AMY GOODMAN: Well, speaking of the anti-nuclear movement, the nuclear-armed submarine we’re talking about was deployed from Kings Bay Naval Submarine Base in Georgia. This is the same base where seven Catholic peace activists were recently found guilty on three felony counts and a misdemeanor charge for breaking into the base on the 50th anniversary of Dr. Martin Luther King’s birth [sic], on April 4th, 2018. This is Plowshares activist Martha Hennessy, the granddaughter of Dorothy Day. It was actually the anniversary of his assassination. But this is Martha Hennessy, the granddaughter of Dorothy Day, speaking after she was convicted.
MARTHA HENNESSY: The weapons are still there. The treaties are being knocked down one after the next. But we are called to keep trying. And we will do this together. And we have no other choice. Thank you so much.
AMY GOODMAN: Martha Hennessy is the granddaughter of the Catholic Worker founder Dorothy Day, one of the seven who were found guilty when they went onto that nuclear base. So, Bill, in this last comment, if you can talk about the significance of their action? And also, when you say “low-yield” nuclear weapon, it must calm people. But this is a third of the power of the bomb dropped on Hiroshima?
WILLIAM ARKIN: So, “low-yield” is merely the title. It’s like saying that a Hummer is a small truck. I think that what’s important for people to take away from this development is that the United States has a new usable nuclear weapon, what the military itself considers to be more usable. That’s the change. And it’s also a weapon that can be stealthily and covertly deployed in the oceans. And that’s a change. And we do it at a time when, at least against Russia and North Korea and Iran, the United States is engaged in nuclear brinksmanship, at a time when it seems to me that the Congress is out to lunch, and there isn’t really an anti-nuclear movement in the United States, a mass movement, that could take up arms against this.

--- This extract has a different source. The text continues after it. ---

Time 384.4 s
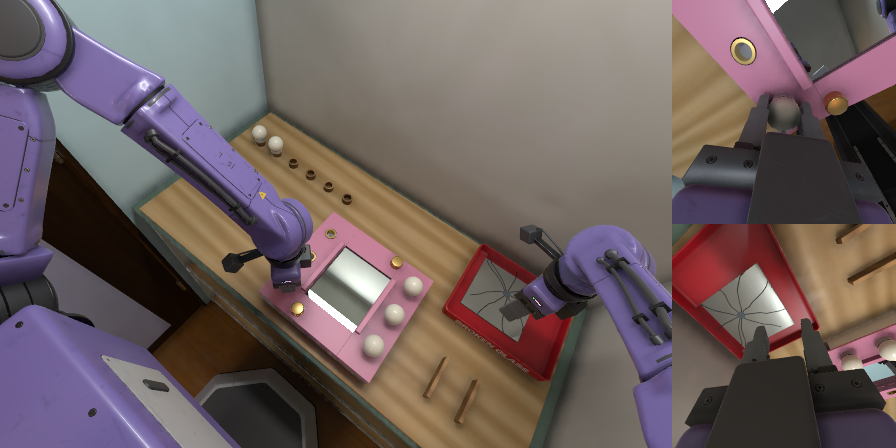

AMY GOODMAN: And the significance of Martha Hennessy, Liz McAlister, the peace activist and widow of Phil Berrigan, and others getting convicted on their protest at the base?
WILLIAM ARKIN: I started writing about nuclear weapons in 1981, when Ronald Reagan became president. I believe that’s about the time when we met. And then we had marches in which hundreds of thousands of people were in Central Park and in Europe and around the world. And today we have nothing of the sort. So, yes, it’s important that these peace workers continue to do their work and continue to do their important attention operations and exercises, their own, if you will, actions against nuclear weapons. But it’s not enough. The public has to be more engaged. And I believe that the Democratic Party candidates for president need to speak up and say something about nuclear weapons, as well.
AMY GOODMAN: Well, there is a debate tonight in New Hampshire. We’ll see if that question is raised. William Arkin, longtime reporter who’s focused on military and nuclear policy, author of many books, including Top Secret America: The Rise of the New American Security State. And we will link to your articles and your cover story in Newsweek magazine.